FRANCISZEK TARGOSZ

Born September 7, 1899 in Lipnik, Poland; died September 10, 1979 in Bielsko-Biała, Poland

Background
Targosz studied art in Vienna, served in the Austrian army during World War I, and in the Polish army 1919-21.  Shortly thereafter, he worked as a salesman for a chemistry firm.  An avid collector of military paraphernalia, he belonged to the Society for the Army Museum and the Dorotheum in Vienna.

Arrest and Deportation to Auschwitz
Targosz was arrested in Bielsko on December 18, 1940, and on the same day deported to Auschwitz, receiving prisoner number 7626.

The Auschwitz Camp Museum
Targosz made numerous sketches of horses and military scenes that led fellow prisoner and artist Wincenty Gawron to make a drawing of Targosz on a horse and assert that "[Targosz's] horses reflected a deep reality...that only a passionate rider and cavalryman could draw this way." Targosz's works also impressed Auschwitz commandant Höss, who approved of Targosz's idea of a camp museum.  Targosz was named head of the museum, founded in October 1941, that was not only a collection of objects but also a desirable work assignment for prisoners that provided them with art supplies and afforded them the opportunity to make more private images.
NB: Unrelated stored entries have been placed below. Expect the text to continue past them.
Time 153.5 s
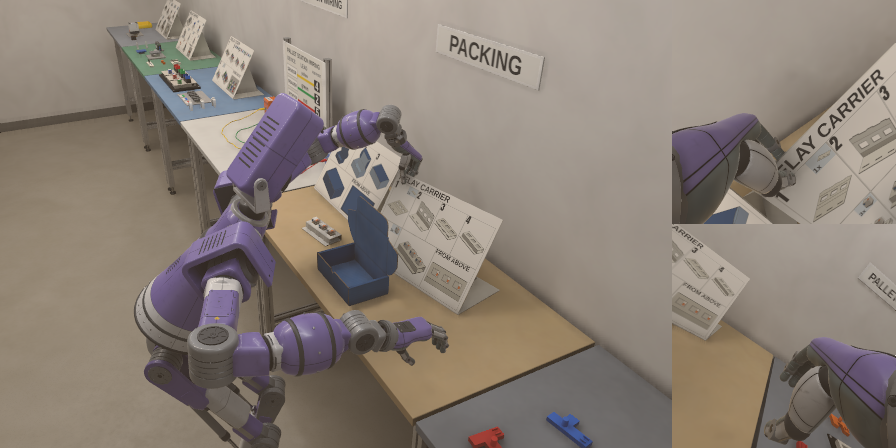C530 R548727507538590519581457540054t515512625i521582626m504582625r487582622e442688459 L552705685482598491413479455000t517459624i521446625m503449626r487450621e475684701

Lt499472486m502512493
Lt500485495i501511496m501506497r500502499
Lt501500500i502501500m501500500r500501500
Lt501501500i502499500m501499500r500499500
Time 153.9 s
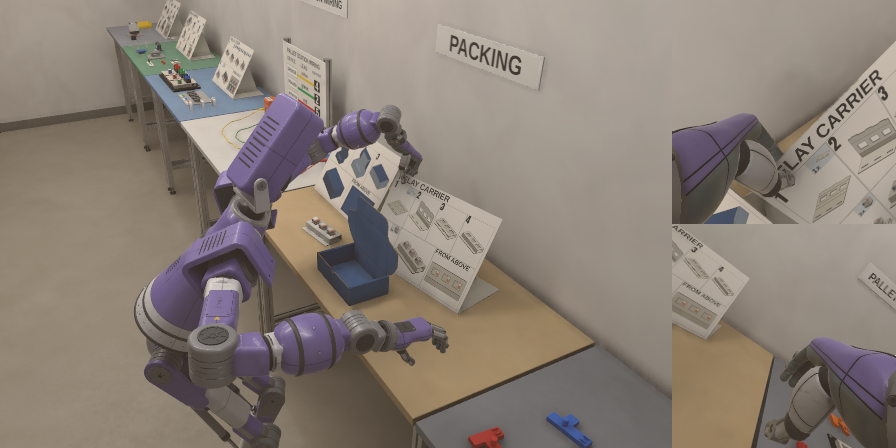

Work Assignments at Auschwitz
His various work assignments included the Bauhof (storage area for building materials), Strafkompanie (penal company), Kiesgrube (gravel pit), Tischlerei (carpentry workshop), Malerei (painting workshop), Glaserei (glazier's workshop), and Poststelle (post office).  The last position enabled Targosz occasionally to smuggle photographs and messages past the censors.  Suspected of belonging to an underground resistance group, Targosz was transferred to barrack 11 on September 25, 1943, but was subsequently released back to labor details.

Liberation and After
With the evacuation of Auschwitz on January 18, 1945, Targosz was sent to Mauthausen on January 21, 1945, and liberated by the American army at the Melk subcamp on May 5, 1945.  After the war, he returned to Poland to become Deputy Director, Curator, and Conservator of the Auschwitz Museum, positions from which he was dismissed in 1954 for convening an unofficial conference that criticized the behavior of visiting Soviet delegations and sought to redirect the museum's focus.  Targosz also testified at the 1947 Kraków trials against Höss and other SS officers and submitted an important deposition used in the 1964 Auschwitz trial in Frankfurt.

Bibliography:
Archives and art collection at the Auschwitz-Birkenau State Museum in Oświęcim.

Fritz Bauer Institute and Staatsanwaltschaft, Frankfurt: records of the Frankfurt Auschwitz trial 4 Ks 2/63, v. 94, containing Targosz's testimony on August 23, 1962, 18717-37, and v. 74, deposition in Bielsko-Biała district court, 13905-22.

Goldmann, Sybille and Myrah Adams Rösing.  Kunst zum Überleben: Gezeichnet in Auschwitz. Ulm, 1989.

Huener, Jonathan.  "German Deeds, Polish Soil, Jewish Shoah: Auschwitz Memory and the Politics of Commemoration." Ph.D. dissertation, University of Illinois at Urbana-Champaign, 1998.

Jaworska, Janina.  Nie wszystek umrę... Warsaw, 1975.

Milton, Sybil and Janet Blatter.  Art of the Holocaust. New York, 1981.